Tracey Freeman

Personal information
- Full name: Susan Marjory Freeman
- Nationality: Australia
- Born: 10 January 1948
- Died: 4 October 2023 (aged 75) Gladstone, Queensland, Australia

Medal record
Athletics
Paralympic Games
| Gold medal – first place | 1972 Heidelberg | Women's Discus 1B |
| Gold medal – first place | 1972 Heidelberg | Women's Javelin 1B |
| Gold medal – first place | 1972 Heidelberg | Women's Shot Put 1B |
| Gold medal – first place | 1976 Toronto | Women's 60 m 1C |
| Gold medal – first place | 1976 Toronto | Women's Javelin 1C |
| Gold medal – first place | 1976 Toronto | Women's Shot Put 1C |
| Silver medal – second place | 1972 Heidelberg | Women's 60 m Wheelchair 1B |
| Silver medal – second place | 1972 Heidelberg | Women's Slalom 1B |
| Silver medal – second place | 1976 Toronto | Women's Discus 1C |
| Silver medal – second place | 1976 Toronto | Women's Javelin 1C |

= Tracey Freeman =

Australian Paralympic athlete (1948–2023)

Susan Marjory "Tracey" Freeman (10 January 1948 – 4 October 2023) was an Australian Paralympic athlete who won ten medals at two Paralympics.

==Personal life==
Freeman was born on 10 January 1948 and became a quadriplegic due to polio at the age of two in 1951, while living in the Queensland city of Mount Isa.

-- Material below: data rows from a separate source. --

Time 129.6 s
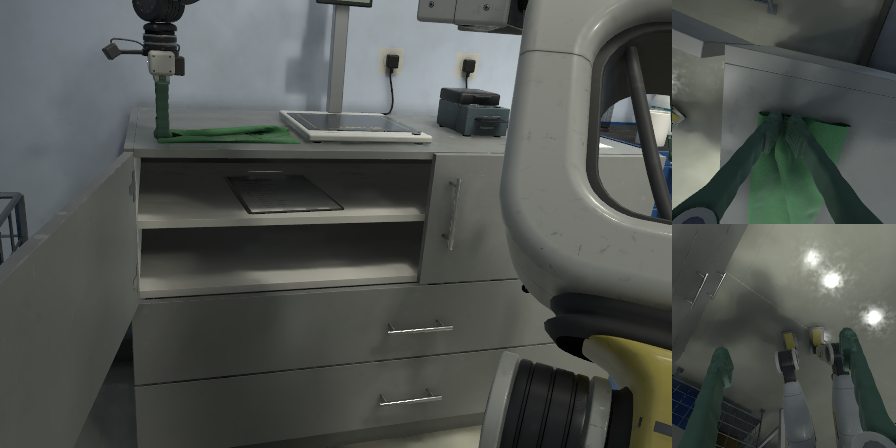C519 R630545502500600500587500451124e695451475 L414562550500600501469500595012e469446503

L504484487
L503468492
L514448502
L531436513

She went to the Crippled Children's Centre in the Sydney suburb of Redfern until the age of 15, when she moved to the Mt Wilga Rehabilitation Centre. She developed a passion for sports competition, having been introduced to archery, field events and swimming during her rehabilitation. She then moved with her family back to Queensland and spent time at the Kingsholm Rehabilitation Centre in Brisbane. She married Warren Freeman shortly before the 1972 Heidelberg Paralympics and they had two children.

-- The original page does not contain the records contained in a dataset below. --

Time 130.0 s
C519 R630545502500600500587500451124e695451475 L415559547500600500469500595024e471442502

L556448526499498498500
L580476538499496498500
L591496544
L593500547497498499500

Freeman died in the Queensland city of Gladstone on 4 October 2023, at the age of 75.

==Career==
Freeman's first national competition was the National Wheelchair Games in Sydney, where she won all the events she entered; she broke Australian records in discus, javelin, shot put and the 60 m sprint, and won a gold medal in table tennis. She was therefore selected for a place in the Australian team at the 1972 Heidelberg Paralympics, where she won three gold medals and broke world records in the Women's Discus 1B, Women's Javelin 1B, and Women's Shot Put 1B events, and two silver medals in the Women's 60 m Wheelchair 1B and Women's Slalom 1B events. She was the most successful athlete at the games, the first Australian woman to win a gold medal at a Paralympic athletics competition, and one of Australia's first high-profile Paralympic competitors.

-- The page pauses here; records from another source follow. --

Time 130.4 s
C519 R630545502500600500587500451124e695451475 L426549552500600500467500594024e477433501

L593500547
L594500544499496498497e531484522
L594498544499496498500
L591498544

Freeman defended her national titles in athletics events at the 1973 National Wheelchair Games in Adelaide and won a gold medal in the wheelchair slalom. She won four gold medals in shot put, discus, javelin, and slalom and broke world records in the first two events at the 1974 Commonwealth Paraplegic Games in Dunedin. The next year, she won gold medals in the discus and shot put and silver medals in the 60 m and slalom at the 1975 FESPIC Games in Japan. At the 1976 Toronto Games, she won three gold medals and three world records in the Women's 60 m 1C, Women's Javelin 1C, and Women's Shot Put 1C events, and two silver medals in the Women's Discus 1C and Women's Slalom 1C events. She hoped to participate in the 1980 Arnhem Paralympics but a car accident just before the games forced her to withdraw from the competition. She made a comeback in the early 1990s, when she once again won medals in national competitions and set Australian records, before retiring in early 1996.

==Recognition==
In 1976, Freeman became the first athlete with a disability to win The Courier-Mail Sportswoman of the Year award. In 2000, she received an Australian Sports Medal. In December 2016, Freeman was inducted into the Australian Paralympic Hall of Fame.